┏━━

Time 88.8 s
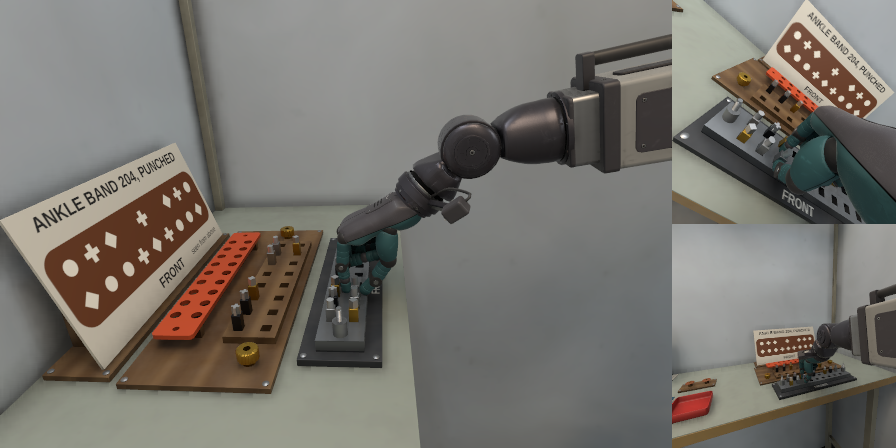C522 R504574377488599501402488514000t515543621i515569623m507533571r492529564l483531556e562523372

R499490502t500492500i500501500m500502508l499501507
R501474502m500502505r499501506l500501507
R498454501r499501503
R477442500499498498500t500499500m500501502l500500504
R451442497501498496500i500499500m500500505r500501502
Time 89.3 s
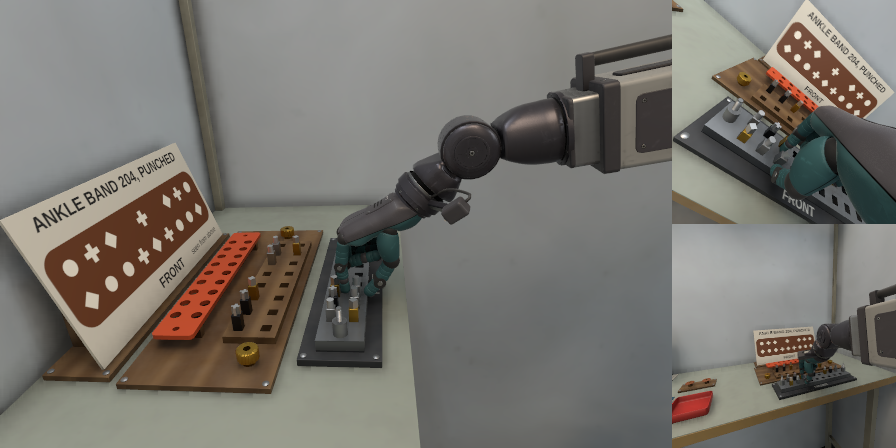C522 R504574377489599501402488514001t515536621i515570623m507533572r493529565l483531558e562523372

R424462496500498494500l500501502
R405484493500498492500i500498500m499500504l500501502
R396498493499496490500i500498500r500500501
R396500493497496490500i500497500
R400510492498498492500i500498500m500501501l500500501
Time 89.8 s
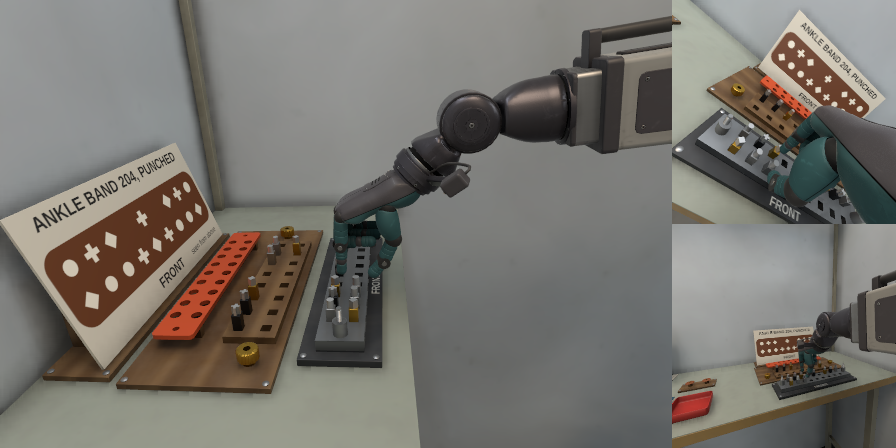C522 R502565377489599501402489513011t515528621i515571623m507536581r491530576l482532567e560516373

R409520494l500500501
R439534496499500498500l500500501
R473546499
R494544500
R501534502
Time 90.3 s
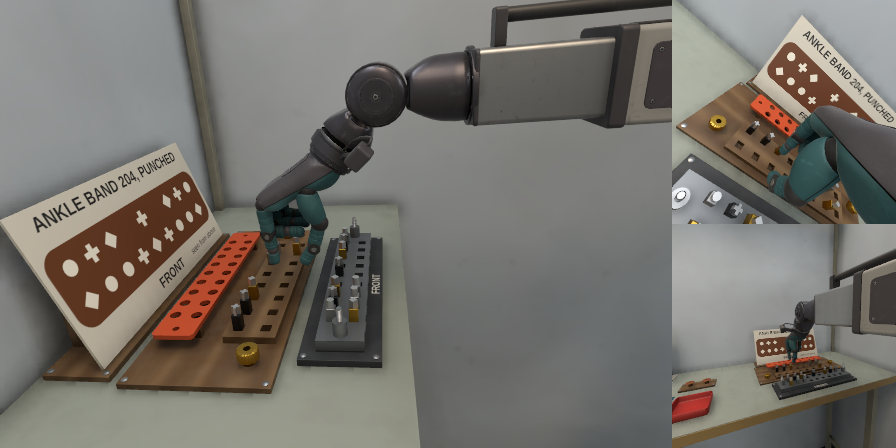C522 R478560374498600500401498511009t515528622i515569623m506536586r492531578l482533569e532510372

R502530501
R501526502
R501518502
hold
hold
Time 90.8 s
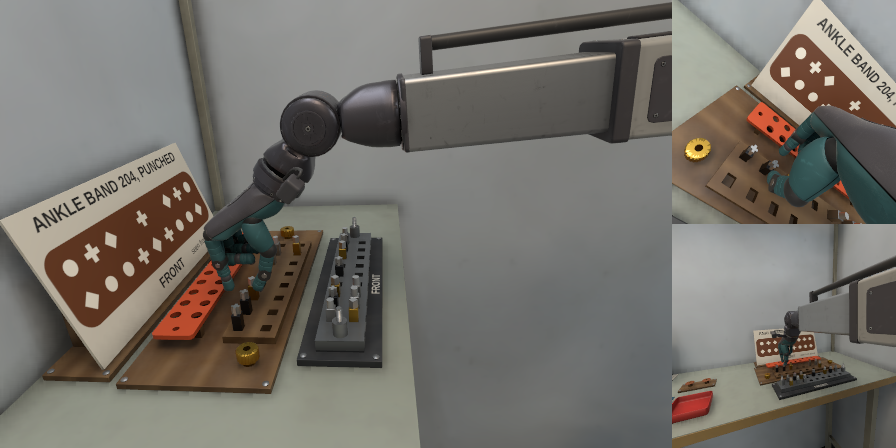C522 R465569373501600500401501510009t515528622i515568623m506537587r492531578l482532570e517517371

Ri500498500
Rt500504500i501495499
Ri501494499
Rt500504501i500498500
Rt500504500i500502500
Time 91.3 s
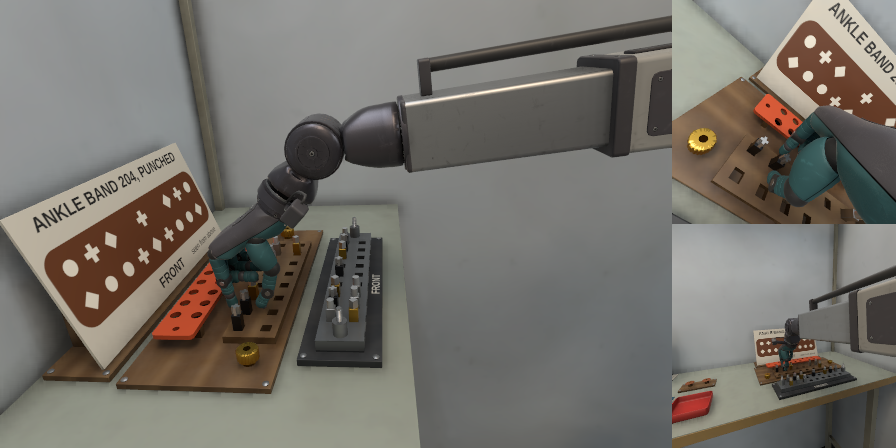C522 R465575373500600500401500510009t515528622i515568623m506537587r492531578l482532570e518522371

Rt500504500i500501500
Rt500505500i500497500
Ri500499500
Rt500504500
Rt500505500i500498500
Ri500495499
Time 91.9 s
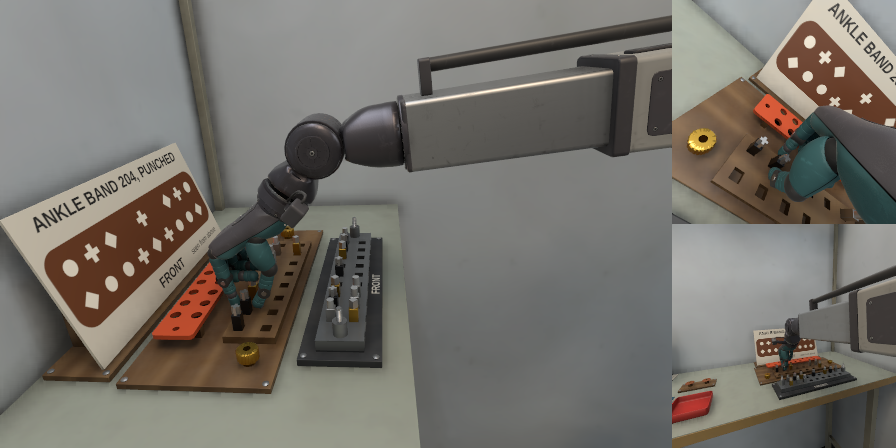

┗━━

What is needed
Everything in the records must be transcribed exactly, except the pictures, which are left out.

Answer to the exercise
Time 88.8 s
C522 R504574377488599501402488514000t515543621i515569623m507533571r492529564l483531556e562523372

R499490502t500492500i500501500m500502508l499501507
R501474502m500502505r499501506l500501507
R498454501r499501503
R477442500499498498500t500499500m500501502l500500504
R451442497501498496500i500499500m500500505r500501502
Time 89.3 s
C522 R504574377489599501402488514001t515536621i515570623m507533572r493529565l483531558e562523372

R424462496500498494500l500501502
R405484493500498492500i500498500m499500504l500501502
R396498493499496490500i500498500r500500501
R396500493497496490500i500497500
R400510492498498492500i500498500m500501501l500500501
Time 89.8 s
C522 R502565377489599501402489513011t515528621i515571623m507536581r491530576l482532567e560516373

R409520494l500500501
R439534496499500498500l500500501
R473546499
R494544500
R501534502
Time 90.3 s
C522 R478560374498600500401498511009t515528622i515569623m506536586r492531578l482533569e532510372

R502530501
R501526502
R501518502
hold
hold
Time 90.8 s
C522 R465569373501600500401501510009t515528622i515568623m506537587r492531578l482532570e517517371

Ri500498500
Rt500504500i501495499
Ri501494499
Rt500504501i500498500
Rt500504500i500502500
Time 91.3 s
C522 R465575373500600500401500510009t515528622i515568623m506537587r492531578l482532570e518522371

Rt500504500i500501500
Rt500505500i500497500
Ri500499500
Rt500504500
Rt500505500i500498500
Ri500495499
Time 91.9 s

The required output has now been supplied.